After all, none of this matters if Marklov is still alive. He won’t stop until I am either back in his hands or fuckin’ dead. What if they see the monster that I am and toss me away like I am nothing? I wouldn’t even argue. They would be right in so many ways.

Something is wrapped around my head, pressing against my skin, trapping heat and sweat beneath it. It itches—a relentless, maddening sensation that makes me want to claw at it, tear it off, breathe. But I can’t move.

I try to lift my hand, to scratch, to do something, but nothing happens. My body doesn’t respond. It’s as if I’m locked inside myself, screaming into the void, unheard, unseen.

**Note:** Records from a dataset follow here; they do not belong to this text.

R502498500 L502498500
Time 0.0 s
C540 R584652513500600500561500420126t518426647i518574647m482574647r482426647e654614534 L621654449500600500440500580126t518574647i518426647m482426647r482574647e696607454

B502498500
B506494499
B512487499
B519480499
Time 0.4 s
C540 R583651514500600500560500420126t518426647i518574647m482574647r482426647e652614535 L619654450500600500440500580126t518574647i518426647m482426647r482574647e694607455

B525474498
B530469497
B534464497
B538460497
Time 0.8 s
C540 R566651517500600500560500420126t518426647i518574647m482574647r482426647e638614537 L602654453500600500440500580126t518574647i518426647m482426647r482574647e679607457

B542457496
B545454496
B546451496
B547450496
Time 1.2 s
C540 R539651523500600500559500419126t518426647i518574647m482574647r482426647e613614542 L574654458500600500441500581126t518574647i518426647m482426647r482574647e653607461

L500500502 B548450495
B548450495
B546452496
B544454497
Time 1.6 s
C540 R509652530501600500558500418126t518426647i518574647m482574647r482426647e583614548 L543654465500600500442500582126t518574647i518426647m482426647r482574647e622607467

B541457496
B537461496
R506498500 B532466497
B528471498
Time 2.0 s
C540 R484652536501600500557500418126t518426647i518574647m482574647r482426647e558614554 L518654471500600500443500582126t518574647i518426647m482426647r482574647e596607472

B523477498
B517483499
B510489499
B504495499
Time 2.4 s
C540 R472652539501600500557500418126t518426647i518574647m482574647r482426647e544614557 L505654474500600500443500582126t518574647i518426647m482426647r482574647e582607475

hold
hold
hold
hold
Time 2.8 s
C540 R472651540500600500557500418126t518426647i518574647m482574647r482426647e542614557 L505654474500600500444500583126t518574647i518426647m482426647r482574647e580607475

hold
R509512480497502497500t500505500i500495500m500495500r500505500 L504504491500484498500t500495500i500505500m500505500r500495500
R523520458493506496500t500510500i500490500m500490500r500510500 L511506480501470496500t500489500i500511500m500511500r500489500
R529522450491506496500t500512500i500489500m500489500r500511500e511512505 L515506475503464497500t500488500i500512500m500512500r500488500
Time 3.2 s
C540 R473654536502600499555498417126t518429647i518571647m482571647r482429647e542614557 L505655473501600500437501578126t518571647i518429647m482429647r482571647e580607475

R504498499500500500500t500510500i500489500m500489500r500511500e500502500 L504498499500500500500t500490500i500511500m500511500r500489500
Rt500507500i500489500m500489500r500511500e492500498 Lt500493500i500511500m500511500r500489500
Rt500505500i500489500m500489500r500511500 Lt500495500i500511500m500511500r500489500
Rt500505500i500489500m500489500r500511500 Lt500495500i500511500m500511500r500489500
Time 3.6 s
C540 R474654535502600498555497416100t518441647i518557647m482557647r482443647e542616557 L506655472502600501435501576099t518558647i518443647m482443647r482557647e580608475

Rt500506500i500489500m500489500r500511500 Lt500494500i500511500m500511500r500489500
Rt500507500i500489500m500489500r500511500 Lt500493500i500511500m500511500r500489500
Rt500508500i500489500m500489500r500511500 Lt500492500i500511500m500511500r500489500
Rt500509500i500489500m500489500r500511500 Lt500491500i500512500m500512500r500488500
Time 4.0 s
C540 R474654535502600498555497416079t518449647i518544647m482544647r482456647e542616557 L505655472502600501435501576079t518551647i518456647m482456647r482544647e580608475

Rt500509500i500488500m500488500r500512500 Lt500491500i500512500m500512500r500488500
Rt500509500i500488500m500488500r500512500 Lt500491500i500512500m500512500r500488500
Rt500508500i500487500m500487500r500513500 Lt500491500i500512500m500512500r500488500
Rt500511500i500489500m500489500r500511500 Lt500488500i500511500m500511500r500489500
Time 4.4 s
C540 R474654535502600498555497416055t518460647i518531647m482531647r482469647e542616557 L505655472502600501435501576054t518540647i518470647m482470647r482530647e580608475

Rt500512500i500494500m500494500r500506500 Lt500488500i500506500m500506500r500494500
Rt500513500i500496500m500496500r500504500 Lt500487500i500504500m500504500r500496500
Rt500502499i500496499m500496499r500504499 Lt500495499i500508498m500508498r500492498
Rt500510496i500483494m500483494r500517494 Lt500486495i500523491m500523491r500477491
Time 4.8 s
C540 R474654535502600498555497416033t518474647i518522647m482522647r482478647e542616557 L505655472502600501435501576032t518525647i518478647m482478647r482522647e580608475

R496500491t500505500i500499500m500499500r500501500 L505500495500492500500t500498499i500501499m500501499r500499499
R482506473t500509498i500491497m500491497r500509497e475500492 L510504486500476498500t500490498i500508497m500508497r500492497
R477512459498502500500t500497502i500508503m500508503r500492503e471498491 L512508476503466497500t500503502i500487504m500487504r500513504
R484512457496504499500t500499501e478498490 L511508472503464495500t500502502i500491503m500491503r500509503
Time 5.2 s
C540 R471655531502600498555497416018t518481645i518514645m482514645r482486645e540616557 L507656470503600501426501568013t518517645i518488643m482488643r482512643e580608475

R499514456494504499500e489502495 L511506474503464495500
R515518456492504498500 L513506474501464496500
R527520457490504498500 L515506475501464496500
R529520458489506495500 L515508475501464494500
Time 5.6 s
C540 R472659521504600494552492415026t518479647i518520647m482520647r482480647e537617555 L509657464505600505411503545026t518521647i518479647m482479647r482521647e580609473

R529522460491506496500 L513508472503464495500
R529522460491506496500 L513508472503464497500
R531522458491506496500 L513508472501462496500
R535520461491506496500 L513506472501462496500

The itch worsens. A slow, crawling torment that makes my skin burn with the need for relief. But all I can do is endure it.

I want to wake up.

Why can’t I wake up?

Panic coils in my chest, a rising tide that I can’t control. I try again—move, damn it, move—but my body is nothing more than dead weight, useless and unresponsive.

I’m trapped.

A prisoner in my own skin.

I can hear something, faint and distant, like I’m underwater. A rhythmic beeping. Soft shuffling. Muted voices just out of reach. They sound familiar, but the harder I try to focus, the more they blur into meaningless noise.

I want to scream.

I want to rip this suffocating thing off my head, force my limbs to move, break free from this suffocating stillness. But I can’t.

Instead, I sink deeper.

The itch is still there, taunting me. The heat, the sweat, the frustration—it’s unbearable. But worse than all of that is the fear creeping in.

What if I never wake up?

What if I’m stuck like this forever?

No. No, I can’t stay like this.

I push against the nothingness, against the weight holding me down. My body may not listen, but my mind refuses to be silenced. I will move. I will wake up.

The beeping grows louder. The voices shift, a murmur of concern, but I still can’t make out the words. I try to focus on them, desperate for something real, something to anchor me.

Then—pressure.

Fingers brushing against mine. A warmth that seeps through the numbness.

Someone else is here.

The touch is hesitant at first, then firm as if they’re silently pleading with me to hold on. I know this touch. I can feel the calluses, the rough edges softened by something careful, something… familiar.

It’s him. Ghost.

I want to squeeze his hand to let him know I hear him. I feel him.

But my body betrays me.

Again.

A scream builds inside me, raw and violent, but it has nowhere to go. It crashes against the walls of my mind, trapped like the rest of me.

I’m right here.

The pressure of their hand lingers, steady, grounding. I focus on it, ignoring the suffocating stillness, the unbearable itch, the fear gnawing at my insides.

I don’t know how long I’ve been like this. I don’t know how much longer I can take it.

But I do know one thing—

I’m not alone anymore…and I think that I am becoming okay with that. Or it could be the drugs talking.